Get the miners to help with de-silting

Dear Editor,

With reference to the news item in yesterday’s Sunday Stabroek `Residents devise plan to dam Dochfour’, what can be done to relieve the situation?
The government has got to get the Guyana gold mining workers involved.

Those boys can set up a 10-inch gravel pump dredge called a missile on a drum pontoon. The gravel pump can extract 30 to fifty tons of silt in a single 8-hour shift.

They need to make wooden frame boxes like a fence and fill up the space with coconut brooms, then line the bank of the canal for about 100 feet. The dredge will throw the silt behind this temporary wall and the brooms will trap the silt from running back into the canal with the water. When that portion of canal is done, move the wall to the next 100 feet and so on.

Encourage the farmers to plant lemon grass on the embankments of all their farming drains and canals. It is not the perfect solution, but it will work to hold the top soil from further erosion and runoff, until it can be replaced with the Ventiver grass.

The Ventiver International Network is a self funded organisation that goes to different countries and demonstrate that the Ventiver grass is the only viable, cost effective and permanent solution to land erosion problems.
International banks will not support this organisation because the Ventiver solution is low cost but labour intensive. The international banks are not interested in paying out their loans to local labour. They want to pay big chunks of it back to their consultants and heavy equipment dealerships.
The Ventiver grass will create roots of “steel” 13 feet deep straight into the soil. Not only will it hold the soil from runoff, it will also filter out the fertilizers, pesticides and heavy metals from the farmland runoff.
This grass will also filter out the toxins in grey water, sewage sludge and nitrate buildup in fishponds. It does not grow by seed propagation, you have to separate the plant into smaller bundles and replant. It can become an instant source of income to all villagers, they simply float their young plants on styrofoam rafts or bamboo and leave it to float in their gutters, so that it cleans up the toxins in the gutter at the same time.

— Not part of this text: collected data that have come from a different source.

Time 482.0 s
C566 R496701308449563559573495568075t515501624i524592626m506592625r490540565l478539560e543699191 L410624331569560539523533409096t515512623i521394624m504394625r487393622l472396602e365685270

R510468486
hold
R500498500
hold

The leaves and stalks can be used for basketry handicraft, it can also be used for thatched roofs. Once the use of this grass becomes widespread, the dried leaves can also be harvested as biofuel to drive steam turbines to provide electricity.

Another tip, mosquitoes do not like the smell of lemon grass. Citronella oil, is a lemon grass oil extract, so you can solve two major problems with the lemon grass solution.

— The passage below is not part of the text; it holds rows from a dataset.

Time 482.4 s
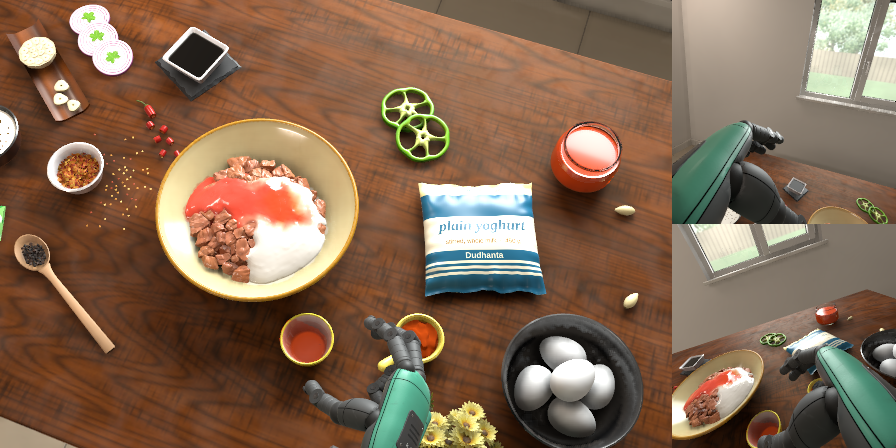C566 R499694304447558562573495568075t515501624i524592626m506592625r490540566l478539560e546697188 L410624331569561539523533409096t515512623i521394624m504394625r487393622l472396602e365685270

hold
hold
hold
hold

It will take some time and effort but this problem can be solved permanently. They have got to stop listening to the advice of these foreign consultants.

These high paid folks have been trained to solve such problems with heavy machinery, concrete, stone and steel, which erodes after a while and is very costly to maintain.

It will cost approximately US$7M dollars per mile for work and materials and maintenance if done the western way.

The entire purpose of any of their development plans is not progress. It is driven by profit, they do not care if the plan works or not. If you have enough money they will stick around, when the money runs out they are gone. The government is left with the loan repayment.